Is there a better way?
although you have a marked solution, I have another that will probably simplify your query even further using MySQL variables so you don't have to mis-type / calculate dates and such...
Instead of declaring variables up front, you can do them inline as a select statement, then use them as if they were columns in another table. Since it is created as a single row, there is no Cartesian result. First the query, then I'll describe the computations on it.
select
sum( if( t.date >= #today AND t.date < #tomorrow, 1, 0 )) as TodayCnt,
sum( if( t.date >= #today AND t.date < #tomorrow, amount, 0 )) as TodayAmt,
sum( if( t.date >= #yesterday AND t.date < #today, 1, 0 )) as YesterdayCnt,
sum( if( t.date >= #yesterday AND t.date < #today, amount, 0 )) as YesterdayAmt,
sum( if( t.date >= #FirstOfWeek AND t.date < #EndOfWeek, 1, 0 )) as WeekCnt,
sum( if( t.date >= #FirstOfWeek AND t.date < #EndOfWeek, amount, 0 )) as WeekAmt
from
transations t,
( select #today := curdate(),
#yesterday := date_add( #today, interval -1 day ),
#tomorrow := date_add( #today, interval 1 day ),
#FirstOfWeek := date_add( #today, interval +1 - dayofweek( #today) day ),
#EndOfWeek := date_add( #FirstOfWeek, interval 7 day ),
#minDate := least( #yesterday, #FirstOfWeek ) ) sqlvars
where
t.date >= #minDate
AND t.date < #EndOfWeek
Now, the dates. Since the #variables are prepared in sequence, you can think of it as an inline program to set the variables. Since they are a pre-query, they are done first and available for the duration of the rest of the query as previously stated. So to start, I am working with whatever "curdate()" is which gets the date portion only without respect to time. From that, subtract 1 day (add -1) to get the beginning of yesterday. Add 1 day to get Tomorrow. Then, the first of the week is whatever the current date is +1 - the actual day of week (you will see shortly). Add 7 days from the first of the week to get the end of the week. Finally, get whichever date is the LEAST between a yesterday (which COULD exist at the end of the prior week), OR the beginning of the week.

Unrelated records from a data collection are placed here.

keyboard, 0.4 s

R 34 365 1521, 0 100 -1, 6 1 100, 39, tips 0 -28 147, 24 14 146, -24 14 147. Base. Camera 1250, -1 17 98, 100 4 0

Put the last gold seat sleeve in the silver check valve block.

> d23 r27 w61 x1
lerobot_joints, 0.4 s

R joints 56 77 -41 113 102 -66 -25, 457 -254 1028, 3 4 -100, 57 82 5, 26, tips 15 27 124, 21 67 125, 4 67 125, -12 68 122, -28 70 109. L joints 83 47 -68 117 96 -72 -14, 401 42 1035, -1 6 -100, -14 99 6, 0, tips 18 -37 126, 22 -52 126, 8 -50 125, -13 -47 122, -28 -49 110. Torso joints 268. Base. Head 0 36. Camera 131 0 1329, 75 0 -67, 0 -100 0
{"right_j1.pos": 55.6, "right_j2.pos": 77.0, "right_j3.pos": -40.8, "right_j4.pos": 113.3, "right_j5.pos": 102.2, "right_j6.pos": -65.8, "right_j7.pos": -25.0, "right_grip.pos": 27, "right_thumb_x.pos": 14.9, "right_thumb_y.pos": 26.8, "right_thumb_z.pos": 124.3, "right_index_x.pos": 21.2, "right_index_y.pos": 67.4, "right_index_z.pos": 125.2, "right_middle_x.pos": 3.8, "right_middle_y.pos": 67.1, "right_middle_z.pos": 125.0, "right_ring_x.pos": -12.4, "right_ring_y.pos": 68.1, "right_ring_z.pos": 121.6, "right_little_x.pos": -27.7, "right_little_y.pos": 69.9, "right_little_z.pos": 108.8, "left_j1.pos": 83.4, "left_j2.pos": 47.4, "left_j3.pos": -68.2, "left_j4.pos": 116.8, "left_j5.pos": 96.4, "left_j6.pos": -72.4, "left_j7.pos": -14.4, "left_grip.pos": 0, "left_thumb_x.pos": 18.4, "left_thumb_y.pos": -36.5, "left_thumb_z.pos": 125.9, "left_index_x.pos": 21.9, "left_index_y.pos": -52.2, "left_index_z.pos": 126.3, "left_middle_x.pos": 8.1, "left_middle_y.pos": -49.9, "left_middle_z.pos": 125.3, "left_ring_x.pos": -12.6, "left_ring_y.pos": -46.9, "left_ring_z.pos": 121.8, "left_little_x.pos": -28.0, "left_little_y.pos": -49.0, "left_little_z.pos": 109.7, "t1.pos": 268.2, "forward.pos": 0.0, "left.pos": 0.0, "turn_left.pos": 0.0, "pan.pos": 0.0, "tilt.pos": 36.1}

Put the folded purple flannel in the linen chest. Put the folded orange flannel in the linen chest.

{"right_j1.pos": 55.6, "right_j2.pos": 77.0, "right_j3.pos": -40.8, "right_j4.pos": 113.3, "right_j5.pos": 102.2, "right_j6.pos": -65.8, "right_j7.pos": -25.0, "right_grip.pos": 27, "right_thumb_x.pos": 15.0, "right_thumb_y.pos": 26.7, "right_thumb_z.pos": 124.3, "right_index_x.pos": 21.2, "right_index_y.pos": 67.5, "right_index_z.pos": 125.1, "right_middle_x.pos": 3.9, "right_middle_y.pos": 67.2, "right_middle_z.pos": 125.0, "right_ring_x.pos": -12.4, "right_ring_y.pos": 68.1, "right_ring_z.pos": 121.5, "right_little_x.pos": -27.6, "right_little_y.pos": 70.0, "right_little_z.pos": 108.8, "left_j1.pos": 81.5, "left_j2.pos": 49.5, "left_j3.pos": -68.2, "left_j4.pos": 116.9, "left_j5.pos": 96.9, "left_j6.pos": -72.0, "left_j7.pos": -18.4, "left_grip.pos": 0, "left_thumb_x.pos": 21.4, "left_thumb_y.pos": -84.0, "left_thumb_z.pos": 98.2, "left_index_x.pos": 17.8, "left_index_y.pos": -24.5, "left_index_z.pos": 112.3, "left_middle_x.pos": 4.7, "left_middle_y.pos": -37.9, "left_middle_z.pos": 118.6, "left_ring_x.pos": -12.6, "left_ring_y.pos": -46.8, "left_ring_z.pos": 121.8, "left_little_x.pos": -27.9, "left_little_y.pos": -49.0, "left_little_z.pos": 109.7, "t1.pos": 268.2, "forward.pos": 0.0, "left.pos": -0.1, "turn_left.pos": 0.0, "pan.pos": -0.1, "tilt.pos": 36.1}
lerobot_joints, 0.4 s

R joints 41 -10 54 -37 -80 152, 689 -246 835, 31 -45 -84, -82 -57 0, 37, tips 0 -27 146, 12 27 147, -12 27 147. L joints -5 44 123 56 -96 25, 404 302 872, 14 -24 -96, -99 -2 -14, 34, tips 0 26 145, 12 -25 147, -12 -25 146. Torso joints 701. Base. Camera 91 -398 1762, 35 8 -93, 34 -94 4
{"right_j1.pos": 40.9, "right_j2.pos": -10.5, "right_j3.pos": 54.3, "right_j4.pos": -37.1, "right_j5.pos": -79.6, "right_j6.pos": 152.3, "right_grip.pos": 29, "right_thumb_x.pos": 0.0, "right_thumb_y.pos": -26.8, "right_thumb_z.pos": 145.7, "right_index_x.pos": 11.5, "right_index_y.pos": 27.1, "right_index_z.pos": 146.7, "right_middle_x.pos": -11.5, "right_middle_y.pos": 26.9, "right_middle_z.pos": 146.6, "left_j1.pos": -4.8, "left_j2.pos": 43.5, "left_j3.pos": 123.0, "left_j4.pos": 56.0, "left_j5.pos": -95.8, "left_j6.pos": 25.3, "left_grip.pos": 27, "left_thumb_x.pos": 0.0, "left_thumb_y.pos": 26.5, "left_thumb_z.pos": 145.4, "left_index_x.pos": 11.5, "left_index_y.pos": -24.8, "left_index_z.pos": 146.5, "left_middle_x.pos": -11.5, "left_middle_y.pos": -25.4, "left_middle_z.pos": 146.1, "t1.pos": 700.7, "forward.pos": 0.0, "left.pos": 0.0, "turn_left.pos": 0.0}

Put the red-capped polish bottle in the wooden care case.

Now look at today for example... Feb 23rd.
Sun Mon Tue Wed Thu Fri Sat Sun
21 22 23 24 25 26 27 28
Today = 23
Yesterday = 22
Tomorrow = 24
First of week = 23 + 1 = 24 - 3rd day of week = 21st
End of Week = 21st + 7 days = 28th.
Why am I doing a cutoff of the dates stripping times? To simplify the SUM() condition for >= AND <. If I stated some date = today, what if your transactions were time-stamped. Then you would have to extract the date portion only to qualify. By this approach, I can say that "Today" count and amount is any date >= Feb 23 at 12am midnight AND < Feb 24th 12 am midnight. This is all time inclusive Feb 23rd up to 11:59:59pm hence LESS than Feb 24th (tomorrow).
Similar consideration for yesterday is all inclusive UP TO but not including whatever "today" is. Similarly for the week range.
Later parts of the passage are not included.